Getting outside in natural light with fresh air provides a myriad of benefits (like boosting your mood and creating opportunities to rest your eyes with distance looking). The added dose of walking will get your blood pumping and may also increase your productivity when you return to work.

If walking meditation sounds like something you’d like to try, first decide in advance where you’ll be walking.

Can you just head out the door and safely walk around your block or neighborhood? If you live on a busy street with no sidewalks, could you instead walk around your yard or head to a nearby park? As a last resort, you could simply walk around your house—but make sure you’ve cleared a path so your walking meditation doesn’t become an obstacle course!

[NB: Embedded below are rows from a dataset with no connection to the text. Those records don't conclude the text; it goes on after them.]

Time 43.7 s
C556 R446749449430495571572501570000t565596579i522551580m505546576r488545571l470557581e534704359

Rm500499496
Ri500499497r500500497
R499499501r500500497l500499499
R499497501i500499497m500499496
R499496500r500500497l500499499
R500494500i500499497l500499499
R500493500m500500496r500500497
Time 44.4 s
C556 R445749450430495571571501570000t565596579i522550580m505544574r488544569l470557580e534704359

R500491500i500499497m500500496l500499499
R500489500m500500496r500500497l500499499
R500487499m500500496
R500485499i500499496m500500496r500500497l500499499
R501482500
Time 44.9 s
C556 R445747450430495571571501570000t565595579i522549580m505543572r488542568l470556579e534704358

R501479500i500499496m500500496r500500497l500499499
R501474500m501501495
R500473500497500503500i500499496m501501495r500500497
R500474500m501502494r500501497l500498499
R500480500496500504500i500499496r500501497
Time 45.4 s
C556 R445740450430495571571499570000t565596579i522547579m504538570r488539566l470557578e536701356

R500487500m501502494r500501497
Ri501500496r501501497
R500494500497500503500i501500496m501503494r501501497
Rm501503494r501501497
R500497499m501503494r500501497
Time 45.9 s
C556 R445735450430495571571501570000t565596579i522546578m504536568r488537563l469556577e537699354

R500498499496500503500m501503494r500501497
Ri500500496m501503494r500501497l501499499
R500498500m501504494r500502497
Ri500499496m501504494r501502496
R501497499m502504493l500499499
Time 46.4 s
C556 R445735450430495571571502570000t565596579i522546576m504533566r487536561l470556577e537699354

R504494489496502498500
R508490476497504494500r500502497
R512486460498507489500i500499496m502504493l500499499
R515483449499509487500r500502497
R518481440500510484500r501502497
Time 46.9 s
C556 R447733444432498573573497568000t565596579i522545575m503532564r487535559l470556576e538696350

If you’ll be walking outside, set your gear—whether that’s your shoes, coat, or umbrella—within sight. Every time you look at it, you’ll be reminded that you’re going to take such good care of yourself by meditating and, when the time comes, it will be easy to gear up and go.

Even though your meditation time won’t be sedentary, you should still protect your time by silencing notifications and going into “do not disturb” mode.

I usually head out for a walking meditation session with earbuds in to signal to my neighbors that I’m not available for a stop and chat (even though I’m not listening to anything). It’s okay to be antisocial sometimes!

 
 

While a dedicated meditation space isn’t necessary, it can certainly make your meditation practice feel more luxurious.

 

06: For the Sitters: Set the Scene

If you’re opting for seated meditation, take time to set up a cozy space for your practice.

Decide what you’ll sit on—maybe a different chair than your work one or even a comfortable floor cushion.

Consider adding a candle, flowers, or a beautiful piece of art. You could also diffuse your favorite soothing essential oil if you want to get really lux.

Set the scene so that meditation feels like a treat instead of a chore.

 

A labyrinth can be a peaceful and meaningful location for your walking meditation.

 

07: Just do It

By now you’ve gotten really clear about your intention for wanting to meditate. You’ve scheduled time just for meditation and you’ve covered all your bases by notifying those around you that you’ll be unavailable for a bit. Furthermore, you’ve made a plan—you know when, where, and how you’re going to meditate. So when the time comes, get up and just do it!

Try not to get discouraged if your mind wanders the whole time or if you have trouble switching out of work mode—these things take time.

Just the fact that you blocked time out of your schedule for the sole purpose of taking care of yourself can be an important first step.

Be kind to yourself and take it one day at a time.